Long dusty fingers lined in deep creases with the kind of dirt that no amount of lather or effort can wash clean, pinched a cigarette between two wooden fingernails as he strode across the craggy asphalt. It was still day, but only by the slimmest definition for the sun was swallowed by the horizon leaving behind traces of a warm spectrum. Oranges, pinks, and then, above that, red and purple and, across his view, directly ahead, the black of the evening.

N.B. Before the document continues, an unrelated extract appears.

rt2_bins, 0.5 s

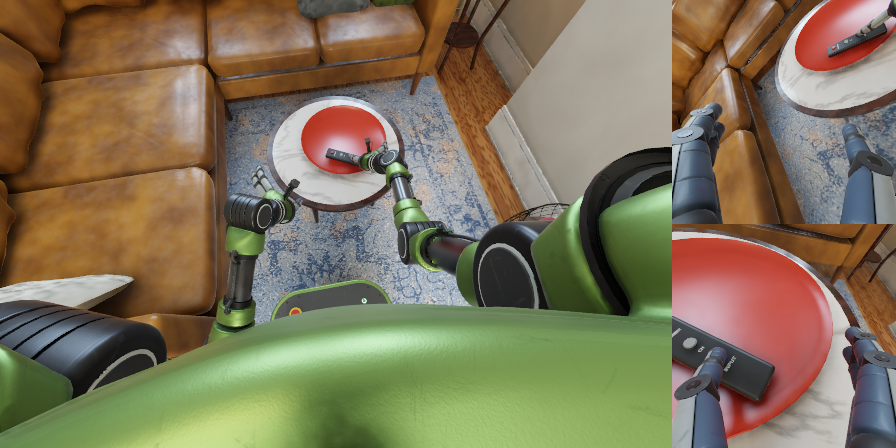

He’d been walking for too long and this was the last smoke from a pack bought in a nameless town of dust back on yesterday’s forward march. Nothing appeared on the horizon but the seamless dark, so this would be his last butt for a decent spell. The idea didn’t sit well with him. There were countless nights behind him like this, where he would set down his knapsack and curl under the unflinching spark of the the stars as the cold sunk into his still, aching form – no dim orange glow from the tip of a smoke to answer the shine of his celestial cousins. Instead, the open black would swallow him, but he didn’t mind this, or the cold or the quick glances from the Heavens as they swirl in beautiful disinterest above. He felt small in those moments, yes, but not in desperate need of much beyond another smoke to guide him into his only rest, that slumber where he rejoined the earth.
He would awake at dawn, light turning the backs of his eyelids red and his first waking moments would be shaded light blue, as if overnight the world had been turned pale and flooded by the endless indigo of the sky. But that was ahead of him a piece, and there was still a chance a driver might stop to offer him a rest and conversation . It was admittedly an unlikely oasis on this desolate stretch of dry country, where even a passing cloud was a desert flower in bloom vibrantly, quickly, gone. All that seemed alive around him were those lights above, the firmament of unforgiving attention to time, discipline and constant movement. We live and die under this indifference, love and dream and search desperately for meaning by staring at them for centuries; posing questions, dancing, crying and hoping. Yet they move as he does on this road, the path determined and unimaginable, but progress made each day regardless.
Now it was dark with only the barest hint of purple still embracing the land behind him and it didn’t matter. The cigarette now gone, the filter flicked somewhere into the past among the stones brought to sandy surface by eons of imperceptible trembling, it lived now with those rocks that had crested to catch a glimpse of the infinite above and would, like them, be reduced to dust by wind and time. He shared no kinship with the stones, beyond an immunity to the cold and his birth from the darkest of places.
A light fell on him from headlights then – his shadow slowly stepping long from the dark – and he turned, wondering if the driver would decide to take him to the next town. Another cigarette would be fine, but it wasn’t required. Nothing was but the next step.